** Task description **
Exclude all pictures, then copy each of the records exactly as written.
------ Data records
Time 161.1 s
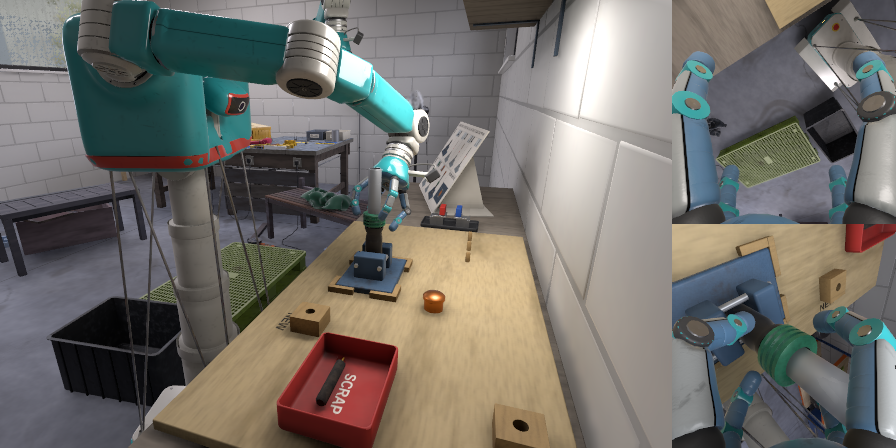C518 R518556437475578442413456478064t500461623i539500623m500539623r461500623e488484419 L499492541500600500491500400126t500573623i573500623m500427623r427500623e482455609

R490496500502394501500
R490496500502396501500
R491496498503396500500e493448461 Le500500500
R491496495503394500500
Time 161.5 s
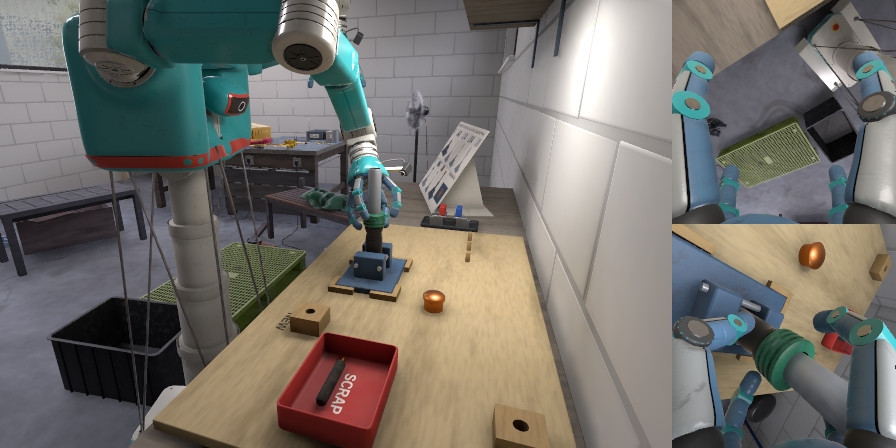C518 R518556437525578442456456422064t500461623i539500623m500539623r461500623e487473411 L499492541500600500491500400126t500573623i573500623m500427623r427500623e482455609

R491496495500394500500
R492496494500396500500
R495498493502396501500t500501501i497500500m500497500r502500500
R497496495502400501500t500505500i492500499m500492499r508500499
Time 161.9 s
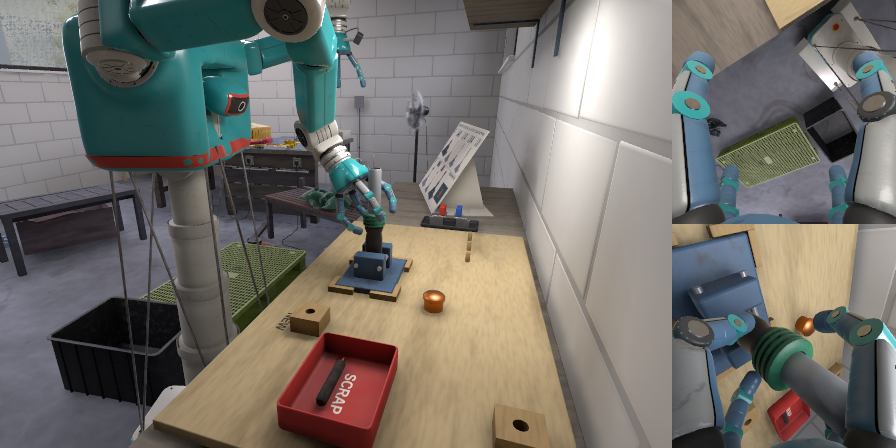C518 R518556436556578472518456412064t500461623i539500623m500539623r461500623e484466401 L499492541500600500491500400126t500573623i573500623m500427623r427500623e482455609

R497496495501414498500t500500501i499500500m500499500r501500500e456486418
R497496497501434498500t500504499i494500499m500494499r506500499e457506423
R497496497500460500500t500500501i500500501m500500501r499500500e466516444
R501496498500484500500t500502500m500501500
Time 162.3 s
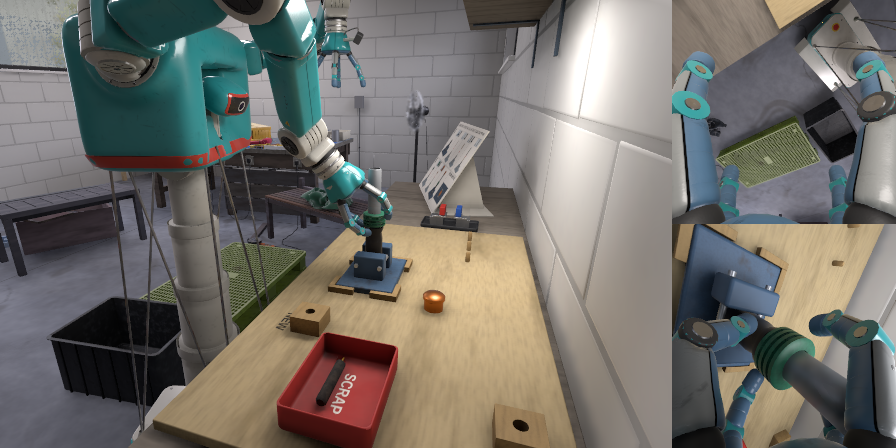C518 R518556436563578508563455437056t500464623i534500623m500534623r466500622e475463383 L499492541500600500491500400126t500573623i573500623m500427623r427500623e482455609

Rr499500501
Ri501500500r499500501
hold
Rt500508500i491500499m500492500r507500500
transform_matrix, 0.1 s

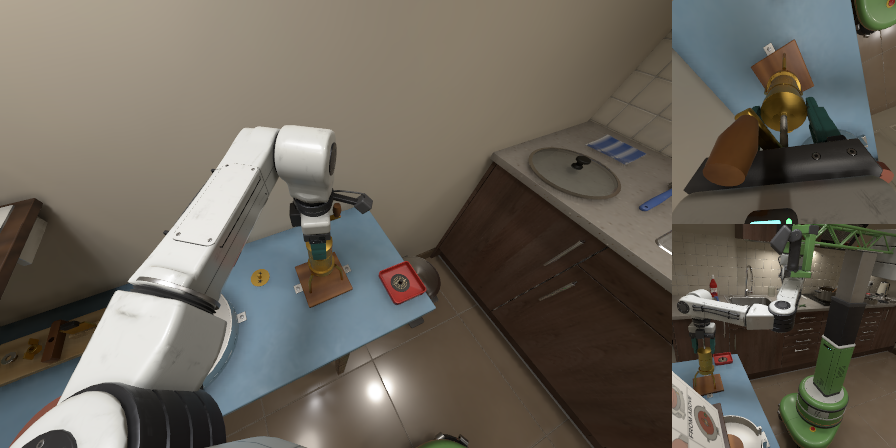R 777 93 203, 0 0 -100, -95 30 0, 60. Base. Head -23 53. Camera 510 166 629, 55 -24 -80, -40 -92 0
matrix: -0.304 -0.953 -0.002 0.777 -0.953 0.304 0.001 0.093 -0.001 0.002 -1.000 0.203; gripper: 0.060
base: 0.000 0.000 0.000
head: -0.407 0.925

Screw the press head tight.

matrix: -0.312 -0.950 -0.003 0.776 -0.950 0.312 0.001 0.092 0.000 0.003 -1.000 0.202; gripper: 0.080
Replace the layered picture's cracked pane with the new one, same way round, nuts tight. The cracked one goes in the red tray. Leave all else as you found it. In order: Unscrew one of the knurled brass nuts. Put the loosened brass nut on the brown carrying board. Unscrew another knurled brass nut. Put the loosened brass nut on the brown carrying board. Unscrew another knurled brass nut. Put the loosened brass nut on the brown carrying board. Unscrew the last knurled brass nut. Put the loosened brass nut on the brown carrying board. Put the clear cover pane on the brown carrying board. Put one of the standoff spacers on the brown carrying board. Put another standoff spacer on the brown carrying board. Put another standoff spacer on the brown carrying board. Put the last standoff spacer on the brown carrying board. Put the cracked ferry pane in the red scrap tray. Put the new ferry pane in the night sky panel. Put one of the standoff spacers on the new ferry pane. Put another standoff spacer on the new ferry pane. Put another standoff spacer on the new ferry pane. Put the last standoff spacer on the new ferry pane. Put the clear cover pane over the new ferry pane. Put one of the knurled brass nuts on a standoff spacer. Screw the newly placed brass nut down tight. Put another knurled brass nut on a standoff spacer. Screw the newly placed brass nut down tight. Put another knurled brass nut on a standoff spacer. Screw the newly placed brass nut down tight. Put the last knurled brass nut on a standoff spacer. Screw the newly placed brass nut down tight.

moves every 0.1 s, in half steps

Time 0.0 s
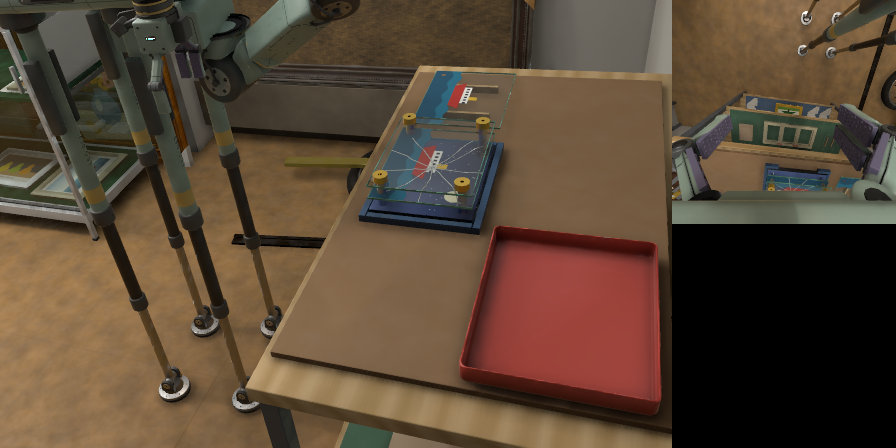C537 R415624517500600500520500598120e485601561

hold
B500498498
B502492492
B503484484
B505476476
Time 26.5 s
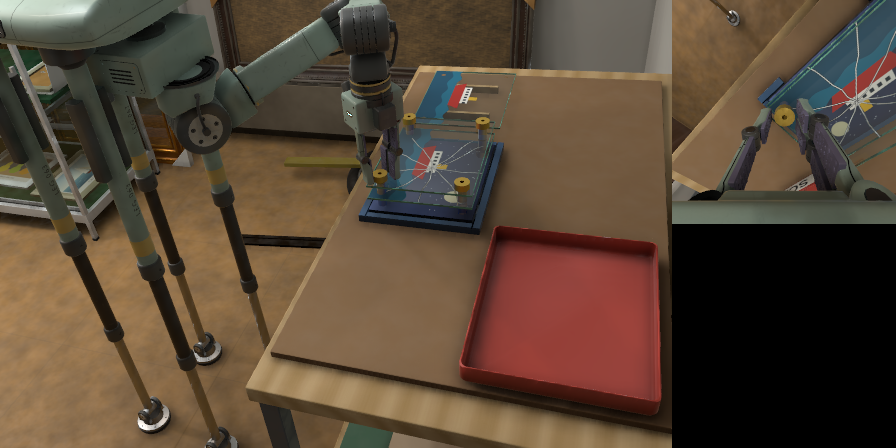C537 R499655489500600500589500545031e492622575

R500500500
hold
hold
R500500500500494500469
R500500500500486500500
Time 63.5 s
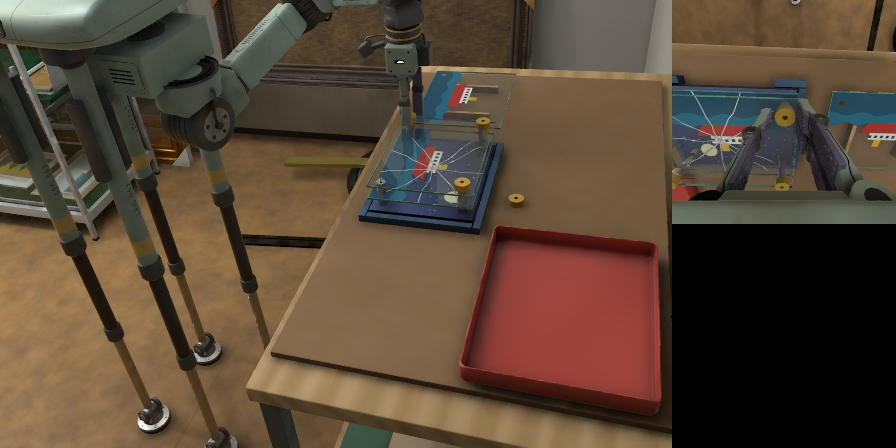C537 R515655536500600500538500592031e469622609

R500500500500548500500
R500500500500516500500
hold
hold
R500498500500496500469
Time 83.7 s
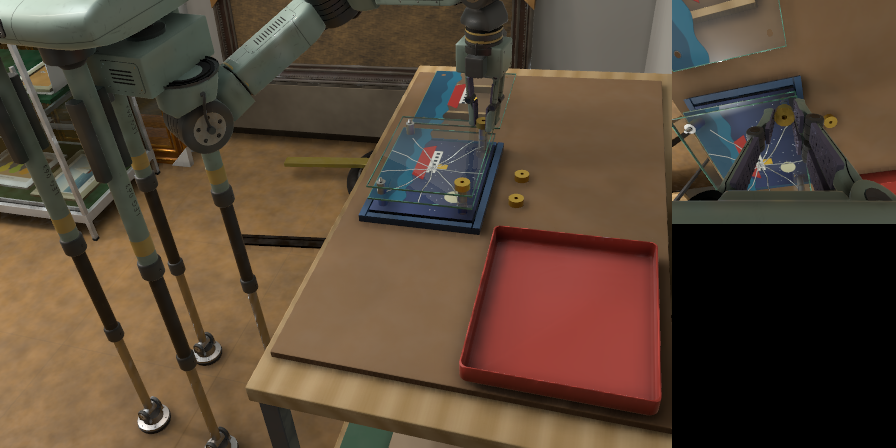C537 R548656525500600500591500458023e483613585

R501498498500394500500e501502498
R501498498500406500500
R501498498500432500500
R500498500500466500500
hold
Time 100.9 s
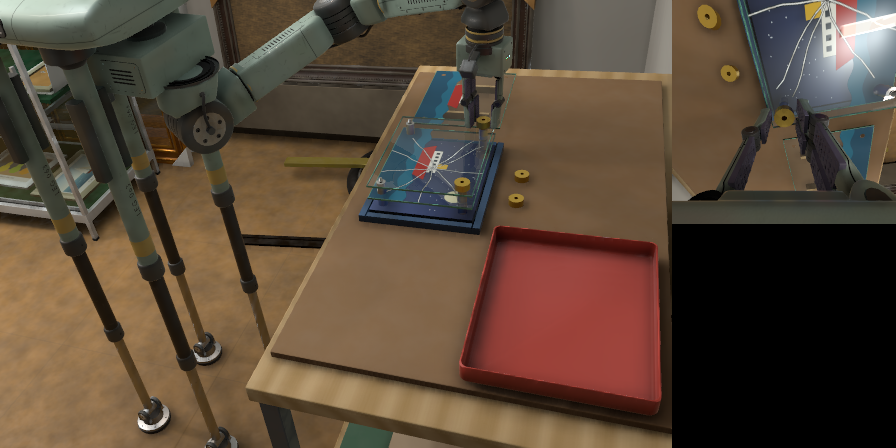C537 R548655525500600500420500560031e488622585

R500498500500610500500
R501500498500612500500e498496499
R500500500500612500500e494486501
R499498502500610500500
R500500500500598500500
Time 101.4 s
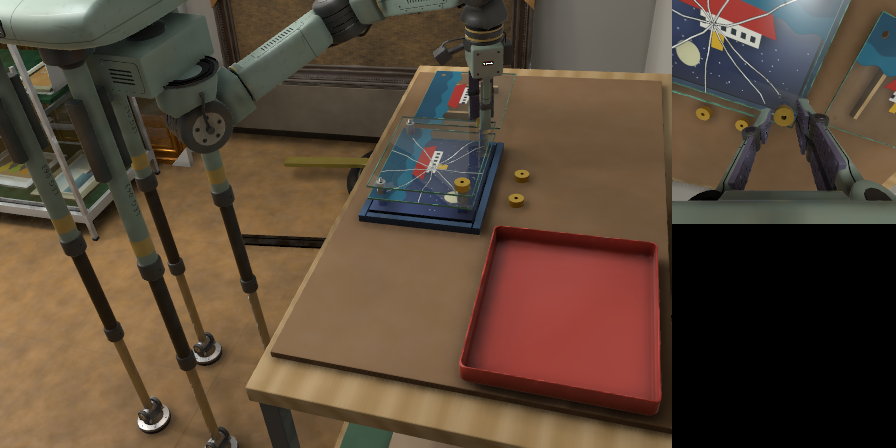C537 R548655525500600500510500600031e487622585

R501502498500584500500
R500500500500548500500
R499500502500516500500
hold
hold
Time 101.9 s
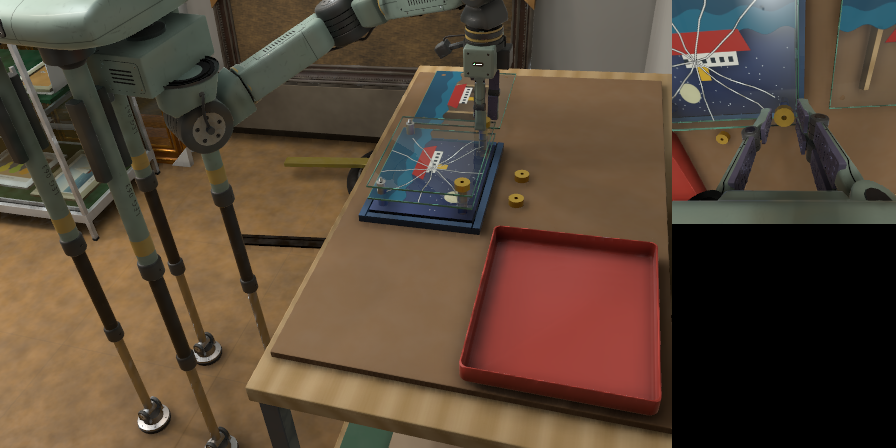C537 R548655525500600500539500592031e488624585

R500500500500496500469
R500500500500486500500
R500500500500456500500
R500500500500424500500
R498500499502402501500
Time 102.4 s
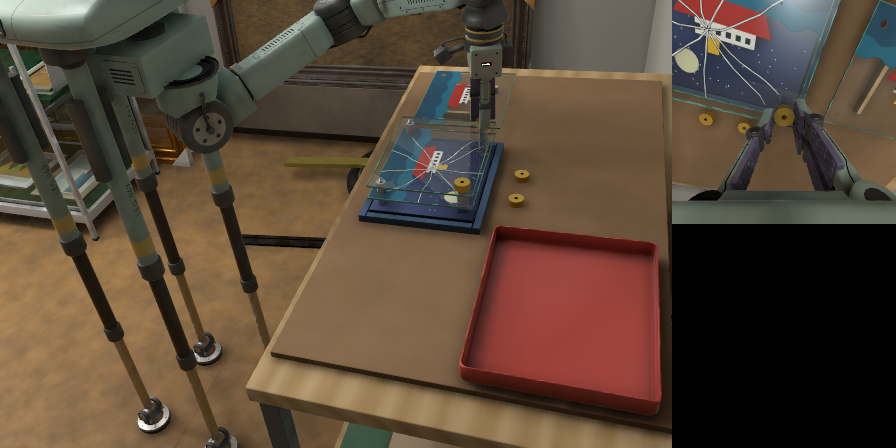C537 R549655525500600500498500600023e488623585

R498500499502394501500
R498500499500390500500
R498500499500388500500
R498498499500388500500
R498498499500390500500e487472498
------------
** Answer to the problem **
Time 161.1 s
C518 R518556437475578442413456478064t500461623i539500623m500539623r461500623e488484419 L499492541500600500491500400126t500573623i573500623m500427623r427500623e482455609

R490496500502394501500
R490496500502396501500
R491496498503396500500e493448461 Le500500500
R491496495503394500500
Time 161.5 s
C518 R518556437525578442456456422064t500461623i539500623m500539623r461500623e487473411 L499492541500600500491500400126t500573623i573500623m500427623r427500623e482455609

R491496495500394500500
R492496494500396500500
R495498493502396501500t500501501i497500500m500497500r502500500
R497496495502400501500t500505500i492500499m500492499r508500499
Time 161.9 s
C518 R518556436556578472518456412064t500461623i539500623m500539623r461500623e484466401 L499492541500600500491500400126t500573623i573500623m500427623r427500623e482455609

R497496495501414498500t500500501i499500500m500499500r501500500e456486418
R497496497501434498500t500504499i494500499m500494499r506500499e457506423
R497496497500460500500t500500501i500500501m500500501r499500500e466516444
R501496498500484500500t500502500m500501500
Time 162.3 s
C518 R518556436563578508563455437056t500464623i534500623m500534623r466500622e475463383 L499492541500600500491500400126t500573623i573500623m500427623r427500623e482455609

Rr499500501
Ri501500500r499500501
hold
Rt500508500i491500499m500492500r507500500
transform_matrix, 0.1 s

R 777 93 203, 0 0 -100, -95 30 0, 60. Base. Head -23 53. Camera 510 166 629, 55 -24 -80, -40 -92 0
matrix: -0.304 -0.953 -0.002 0.777 -0.953 0.304 0.001 0.093 -0.001 0.002 -1.000 0.203; gripper: 0.060
base: 0.000 0.000 0.000
head: -0.407 0.925

Screw the press head tight.

matrix: -0.312 -0.950 -0.003 0.776 -0.950 0.312 0.001 0.092 0.000 0.003 -1.000 0.202; gripper: 0.080
Replace the layered picture's cracked pane with the new one, same way round, nuts tight. The cracked one goes in the red tray. Leave all else as you found it. In order: Unscrew one of the knurled brass nuts. Put the loosened brass nut on the brown carrying board. Unscrew another knurled brass nut. Put the loosened brass nut on the brown carrying board. Unscrew another knurled brass nut. Put the loosened brass nut on the brown carrying board. Unscrew the last knurled brass nut. Put the loosened brass nut on the brown carrying board. Put the clear cover pane on the brown carrying board. Put one of the standoff spacers on the brown carrying board. Put another standoff spacer on the brown carrying board. Put another standoff spacer on the brown carrying board. Put the last standoff spacer on the brown carrying board. Put the cracked ferry pane in the red scrap tray. Put the new ferry pane in the night sky panel. Put one of the standoff spacers on the new ferry pane. Put another standoff spacer on the new ferry pane. Put another standoff spacer on the new ferry pane. Put the last standoff spacer on the new ferry pane. Put the clear cover pane over the new ferry pane. Put one of the knurled brass nuts on a standoff spacer. Screw the newly placed brass nut down tight. Put another knurled brass nut on a standoff spacer. Screw the newly placed brass nut down tight. Put another knurled brass nut on a standoff spacer. Screw the newly placed brass nut down tight. Put the last knurled brass nut on a standoff spacer. Screw the newly placed brass nut down tight.

moves every 0.1 s, in half steps

Time 0.0 s
C537 R415624517500600500520500598120e485601561

hold
B500498498
B502492492
B503484484
B505476476
Time 26.5 s
C537 R499655489500600500589500545031e492622575

R500500500
hold
hold
R500500500500494500469
R500500500500486500500
Time 63.5 s
C537 R515655536500600500538500592031e469622609

R500500500500548500500
R500500500500516500500
hold
hold
R500498500500496500469
Time 83.7 s
C537 R548656525500600500591500458023e483613585

R501498498500394500500e501502498
R501498498500406500500
R501498498500432500500
R500498500500466500500
hold
Time 100.9 s
C537 R548655525500600500420500560031e488622585

R500498500500610500500
R501500498500612500500e498496499
R500500500500612500500e494486501
R499498502500610500500
R500500500500598500500
Time 101.4 s
C537 R548655525500600500510500600031e487622585

R501502498500584500500
R500500500500548500500
R499500502500516500500
hold
hold
Time 101.9 s
C537 R548655525500600500539500592031e488624585

R500500500500496500469
R500500500500486500500
R500500500500456500500
R500500500500424500500
R498500499502402501500
Time 102.4 s
C537 R549655525500600500498500600023e488623585

R498500499502394501500
R498500499500390500500
R498500499500388500500
R498498499500388500500
R498498499500390500500e487472498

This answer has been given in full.